Dog Meat : Far from Lucky

The days just before Chinese New Year are busy for a Thai man who calls himself Mr T.
Mr T works partly as an undercover agent in Thailand's north east and across the Mekong in Laos, to detect illegal shipments of dogs. Up to 2,000 dogs a month are shipped to Vietnam through Laos, bound for dog meat restaurants.
Demand rises at Chinese New Year, because dog meat is considered "lucky."
But there is more to the dog meat trade than cultural attitudes towards consuming dogs. Activists like John Dalley, co-founder of the Soi Dogs Foundation in Thailand, say it's a public health issue.
Mr Dalley maintains that while the horrific abuse of dogs in the course of the trade is well known, even more critical are the public health implications. In 2008 for instance, dog meat was linked to a cholera outbreak in Vietnam.
The cross-border transport, and slaughter and storage of dogs and their meat is unregulated and unhygienic and the dogs sometimes escape.
You need a license and certificates to transport live animals across international borders but the dog runners do not have these.
I asked the opinion of Bangkok-based Dr Subhash Morzaria, from the Emergency Centre for Transboundary Animal Disease, of the Food and Agriculure Organisation.
He replied by email : "Any animals that are transported need to be certified healthy by a qualified veterinarian. There are also welfare standards that need to be observed so that there is no unnecessary suffering."
Dr Morzaria said he did not know of studies that provide quantifiable figures on the transmission of diseases related to the dog meat trade.
But "if dogs are sick or carriers of some pathogens, there is a risk of these pathogens being transported to other provinces and countries," he wrote.
One viral disease that can be spread to humans if an infected dog bites someone is rabies. ''A dog may sometimes be incubating the disease without clinical signs and later on arrival may develop clinical signs and may be dangerous to humans," Dr Morzaria wrote.

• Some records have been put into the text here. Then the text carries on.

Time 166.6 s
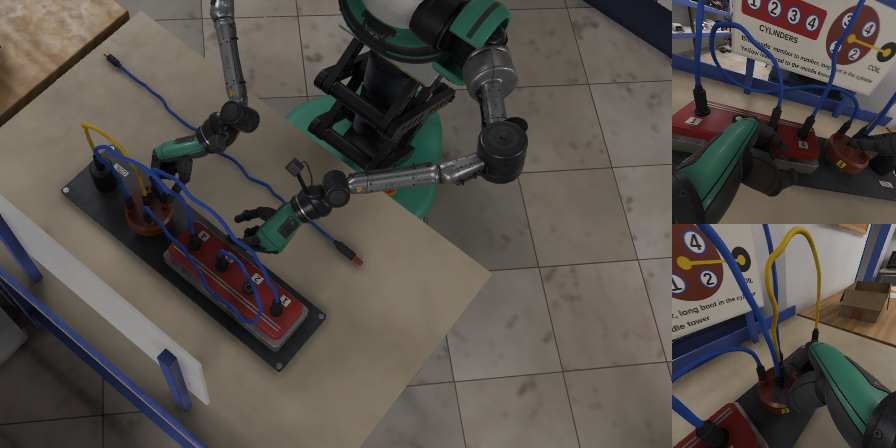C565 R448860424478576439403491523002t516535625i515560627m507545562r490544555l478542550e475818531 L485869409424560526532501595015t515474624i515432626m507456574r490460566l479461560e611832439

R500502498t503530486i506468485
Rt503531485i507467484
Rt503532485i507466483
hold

People can also get disease from contact with sick animals or eating undercooked dog meat.
"There are also a number of bacterial infections caused by Compylobacter, Salmonella and E. Coli and Leptospira that can cause diarrhoea, fever and other toxic syndromes," he added. "A number of parasitic infections may cause meningitis, diarrhea, and skin lesions."
What's more, dogs can also pass on cryptosporidia, a protozoan parasite, which may cause severe disease in humans that are immuno-compromised, he said.
According to the Soi Dog Foundation, studies have demonstrated a high positive incidence of rabies virus antigen in dogs taken to slaughterhouses, restaurants and markets in China, Vietnam and Indonesia.
The World Health Organisation said in an email: ''There is no doubt that illegal dog trade is a potential source of rabies in the dog eating community in Vietnam.''
Mr Dalley is calling for an international or regional conference on the public health aspects of the dog meat trade.
Among other things, the Foundation donates between 400,000 to 500,000 Baht per month (S$16,600 to S$ 21,000) for the upkeep of some 3,000 dogs in five government-run shelters strapped for cash.
If luck has anything to do with dog meat, it probably applies only to the dogs in the shelters, rescued from a fate on a plate.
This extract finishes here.